Mine are for Dubai and mindfulness apps, but go on. That’s an hour and 26 minutes a day, or 41,000 hours in a lifetime (for someone who gets a smartphone aged 10 and survives to the predicted average age of 88).
My doomscrolling suggests it’s unlikely any of us will be surviving to 88 soon. But that is shocking. It’s four years and eight months, somewhere between the lifespan of a feral pigeon and a ferret.
A weird way to put it, but OK. Fine. In four years and eight months, a human goes from a helpless larva to a fully fledged person with bladder control and opinions about Bluey.

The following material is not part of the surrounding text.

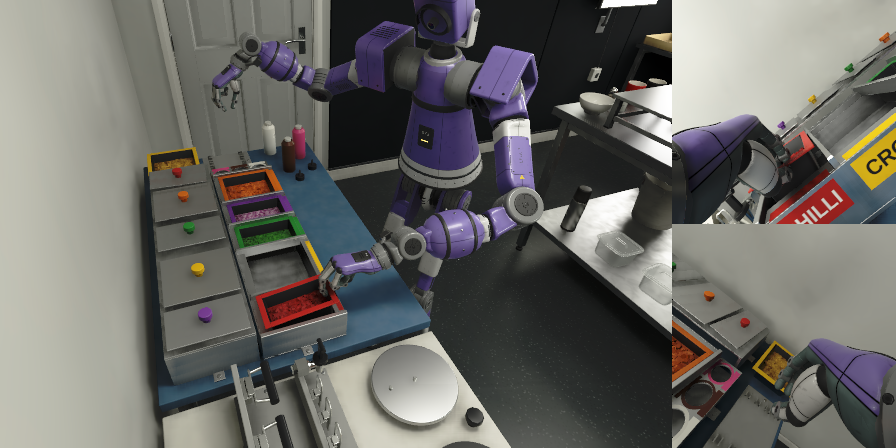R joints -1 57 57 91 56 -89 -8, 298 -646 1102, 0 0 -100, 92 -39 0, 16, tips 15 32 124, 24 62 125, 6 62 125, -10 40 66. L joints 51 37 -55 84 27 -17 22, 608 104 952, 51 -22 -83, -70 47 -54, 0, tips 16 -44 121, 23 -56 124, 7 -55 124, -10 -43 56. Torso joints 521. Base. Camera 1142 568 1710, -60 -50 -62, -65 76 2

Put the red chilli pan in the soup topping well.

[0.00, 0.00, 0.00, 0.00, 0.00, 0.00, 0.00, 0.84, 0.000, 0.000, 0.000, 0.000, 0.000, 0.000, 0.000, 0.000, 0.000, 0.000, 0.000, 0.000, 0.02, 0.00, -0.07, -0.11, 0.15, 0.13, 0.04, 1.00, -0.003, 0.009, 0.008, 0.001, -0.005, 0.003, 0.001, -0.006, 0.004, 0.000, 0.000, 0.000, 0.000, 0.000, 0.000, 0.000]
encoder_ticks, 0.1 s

Better. Just think what you could do in that time. You could do a PhD, you could go to veterinary school and find out how to extend feral pigeon lifespans, you could write 107 romance novels (if you match Barbara Cartland’s 1976 record of 23) … You could go to Jupiter (almost, theoretically)!
I could not do any of that. Maybe not, but you can certainly do better things with your one wild and precious life than “unintentionally” scrolling through infinite horrors on your phone because a bunch of irresponsible billionaires precision-engineered it that way. Study something fun, travel, volunteer …
You’re right, but how? As you say, the billionaires have stitched us up. In 2020, journalist Karen Ho created a Twitter “doomscrolling reminder bot” that issued helpful nightly reminders (“Hey, are you doomscrolling?”) to encourage people to stop. Surely now it would be easy to get AI to do something similar, but customised for each of us?
Are you saying this is something the technology my doomscrolling has made me terrified of could actually help with? Who knows, but stranger things have happened.
Do say: “Hey, are you doomscrolling?”
Don’t say: “You have 10 seconds to stop before your robot overlord administers your mandated punishment.”